Uchok Sky juga menyorotin dampak kebijakan ini sangat luas. Kenaikan tarif Air akan membebani masyarakat, terutama mereka yang berada di kelas ekonomi bawah yang saat ini kehilangan daya beli. Ini juga bisa memicu keresahan publik dan berpotensi menurunkan kepercayaan masyarakat terhadap pemerintah Provinsi Jakarta. Padahal, seharusnya kebijakan yang diambil harus berdasarkan asas keadilan dan kesejahteraan rakyat.

“Pemerintah pusat harus segera turun tangan dan mengevaluasi keputusan ini. Jika memang terbukti melanggar aturan, kebijakan tersebut harus segera dibatalkan. Selain itu, ke depan harus ada pengawasan lebih ketat terhadap pemimpin daerah agar mereka tidak bertindak di luar kewenangannya,” tegasnya.

Hingga berita ini diturunkan, belum ada pernyataan resmi dari Pemprov DKI Jakarta maupun Perumda PAM Jaya. Jika terbukti melanggar aturan, tarif baru dapat dibekukan atau dibatalkan.

Masyarakat kini menuntut agar Anggota DPRD DKI Jakarta dan Pemerintah Pusat segera turun tangan untuk meninjau ulang kebijakan ini. Beberapa anggota DPRD Jakarta bahkan sudah mulai bersuara dan mendesak Pemprov Jakarta untuk memberikan klarifikasi terkait dasar hukum kenaikan tarif ini.

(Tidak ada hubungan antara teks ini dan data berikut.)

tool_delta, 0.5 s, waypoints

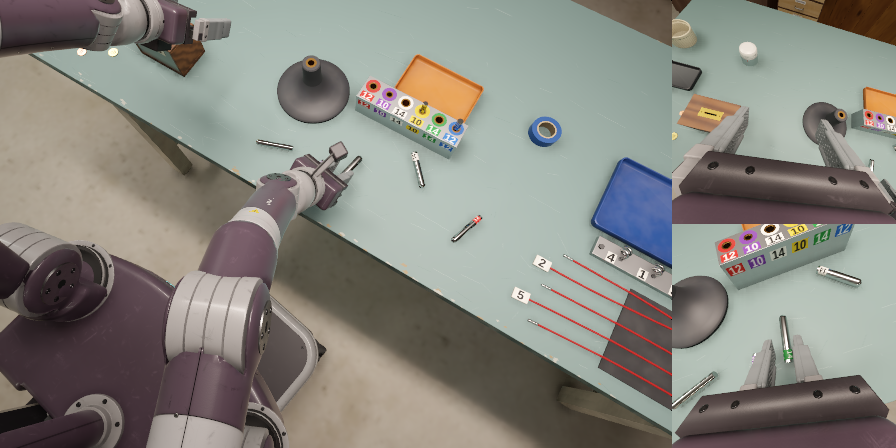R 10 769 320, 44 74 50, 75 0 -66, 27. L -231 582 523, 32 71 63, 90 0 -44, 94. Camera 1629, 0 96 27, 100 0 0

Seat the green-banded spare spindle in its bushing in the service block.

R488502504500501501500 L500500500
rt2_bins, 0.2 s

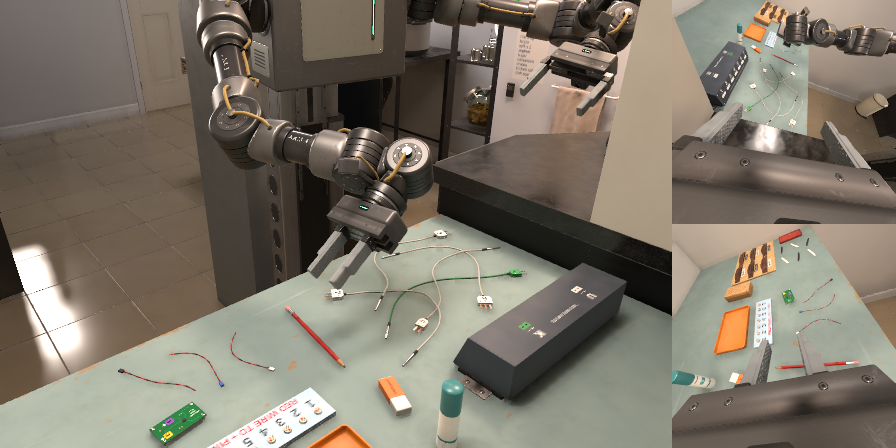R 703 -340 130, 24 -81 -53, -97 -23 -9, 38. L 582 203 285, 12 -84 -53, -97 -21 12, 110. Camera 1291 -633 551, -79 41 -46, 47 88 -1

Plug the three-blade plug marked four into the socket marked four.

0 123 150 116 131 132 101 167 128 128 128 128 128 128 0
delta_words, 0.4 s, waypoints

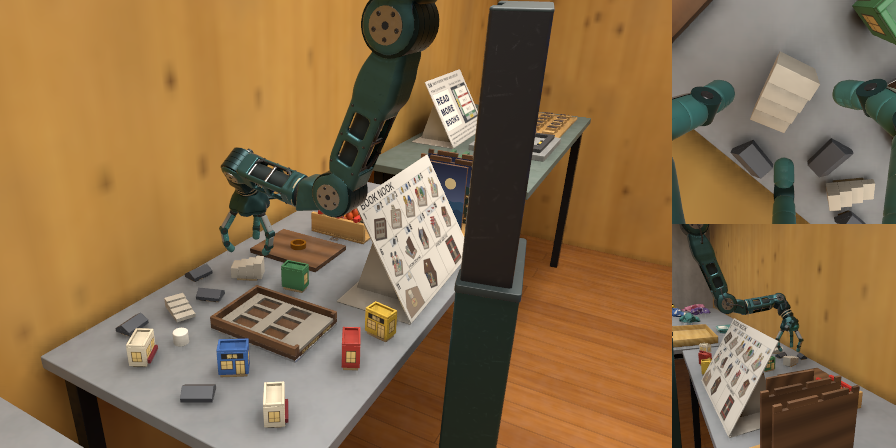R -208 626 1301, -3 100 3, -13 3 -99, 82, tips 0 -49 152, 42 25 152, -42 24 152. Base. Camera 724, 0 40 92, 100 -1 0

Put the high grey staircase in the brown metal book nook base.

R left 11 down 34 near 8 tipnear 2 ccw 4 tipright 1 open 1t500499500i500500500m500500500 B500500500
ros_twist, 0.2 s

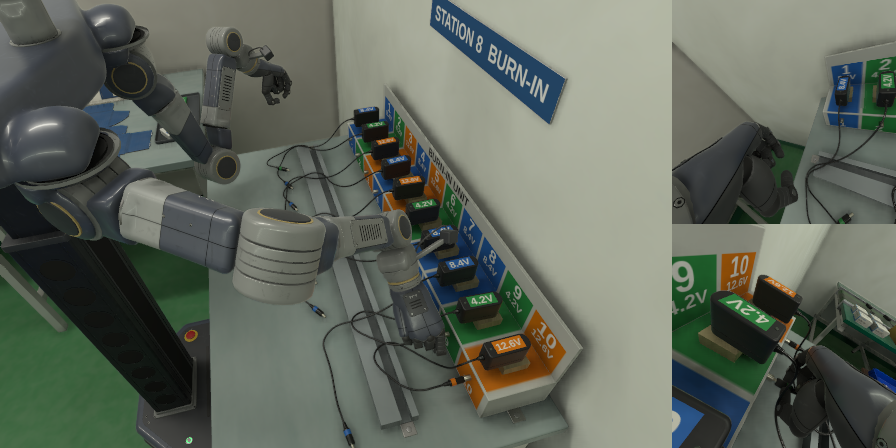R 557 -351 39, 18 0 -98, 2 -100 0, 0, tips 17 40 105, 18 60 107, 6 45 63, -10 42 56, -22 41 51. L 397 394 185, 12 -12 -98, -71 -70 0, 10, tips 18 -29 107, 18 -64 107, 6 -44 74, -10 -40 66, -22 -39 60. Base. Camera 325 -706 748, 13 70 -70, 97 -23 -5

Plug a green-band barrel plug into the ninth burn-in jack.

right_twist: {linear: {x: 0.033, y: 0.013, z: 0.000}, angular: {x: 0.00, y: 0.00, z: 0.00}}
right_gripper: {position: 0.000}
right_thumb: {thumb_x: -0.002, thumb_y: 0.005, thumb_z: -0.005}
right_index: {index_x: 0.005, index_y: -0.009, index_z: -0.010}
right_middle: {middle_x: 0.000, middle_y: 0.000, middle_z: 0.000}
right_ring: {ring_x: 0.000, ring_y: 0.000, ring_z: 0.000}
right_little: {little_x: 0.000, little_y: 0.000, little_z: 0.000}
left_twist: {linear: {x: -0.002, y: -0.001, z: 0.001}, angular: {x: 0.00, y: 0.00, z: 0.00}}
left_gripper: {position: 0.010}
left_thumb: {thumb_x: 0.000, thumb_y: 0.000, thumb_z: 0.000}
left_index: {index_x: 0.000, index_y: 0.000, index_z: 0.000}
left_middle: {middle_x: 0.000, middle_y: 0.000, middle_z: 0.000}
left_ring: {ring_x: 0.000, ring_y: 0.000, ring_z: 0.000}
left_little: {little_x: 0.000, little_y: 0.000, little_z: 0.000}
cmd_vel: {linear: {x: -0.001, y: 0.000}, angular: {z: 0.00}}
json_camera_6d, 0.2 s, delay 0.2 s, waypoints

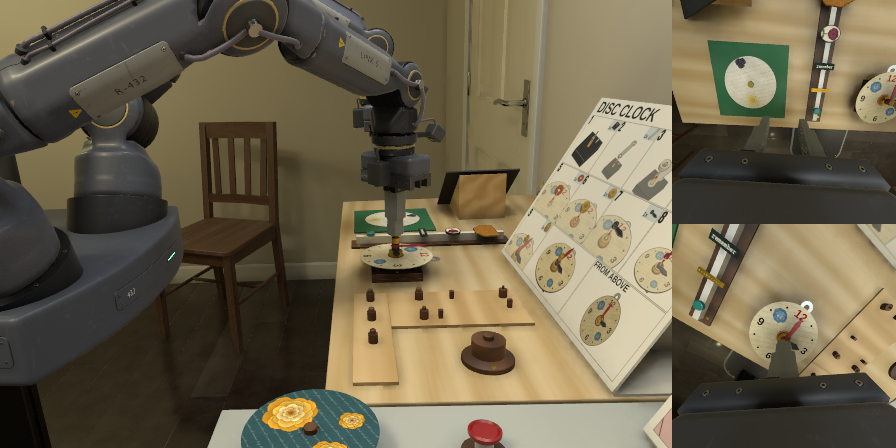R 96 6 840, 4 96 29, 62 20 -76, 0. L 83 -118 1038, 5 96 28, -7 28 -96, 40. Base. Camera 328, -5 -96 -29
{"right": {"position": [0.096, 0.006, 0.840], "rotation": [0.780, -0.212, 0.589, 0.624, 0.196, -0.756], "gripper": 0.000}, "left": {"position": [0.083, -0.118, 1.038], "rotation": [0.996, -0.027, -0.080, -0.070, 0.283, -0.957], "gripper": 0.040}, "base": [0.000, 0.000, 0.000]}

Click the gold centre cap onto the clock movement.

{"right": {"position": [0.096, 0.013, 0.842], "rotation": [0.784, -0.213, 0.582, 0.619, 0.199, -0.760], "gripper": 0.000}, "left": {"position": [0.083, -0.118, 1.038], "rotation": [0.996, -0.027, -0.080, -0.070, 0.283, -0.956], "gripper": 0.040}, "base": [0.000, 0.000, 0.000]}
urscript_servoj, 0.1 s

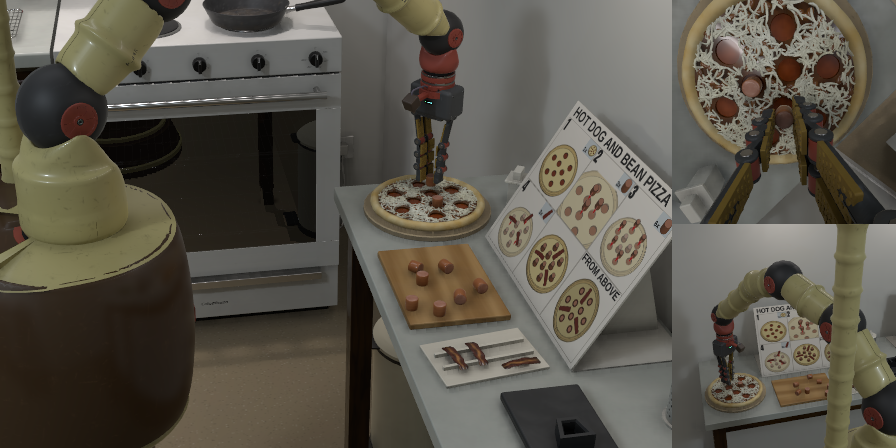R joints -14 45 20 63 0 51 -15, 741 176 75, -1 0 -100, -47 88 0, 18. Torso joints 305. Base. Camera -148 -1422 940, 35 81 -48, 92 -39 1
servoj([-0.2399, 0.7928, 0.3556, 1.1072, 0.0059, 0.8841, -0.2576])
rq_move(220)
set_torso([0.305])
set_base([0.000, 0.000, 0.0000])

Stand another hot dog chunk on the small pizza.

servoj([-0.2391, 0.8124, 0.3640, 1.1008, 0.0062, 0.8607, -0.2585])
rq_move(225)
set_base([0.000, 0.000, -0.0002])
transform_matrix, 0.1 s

Sementara itu, di media sosial, tagar #TolakKenaikanTarifAir #PamJayaZalim mulai viral. Banyak netizen menyuarakan keluhan mereka dan mendesak agar kebijakan ini ditinjau ulang.

“Masyarakat juga berharap Gubernur Jakarta yang baru Pramono Anung agar dapat berpihak dan melindungi rakyat dengan segera membatalkan Keputusan Gubernur DKI Jakarta Nomor 730 Tahun 2024 yang dibuat oleh Pj Gubernur sebelumnya. Keputusan ini dinilai tidak hanya memberatkan warga, tetapi juga berpotensi melanggar aturan hukum yang berlaku, ” pungkas Uchok Sky.

Apa langkah selanjutnya dari Pemerintah? Apakah kenaikan tarif Air ini akan tetap diberlakukan atau justru dibatalkan? Masyarakat Jakarta menunggu jawaban!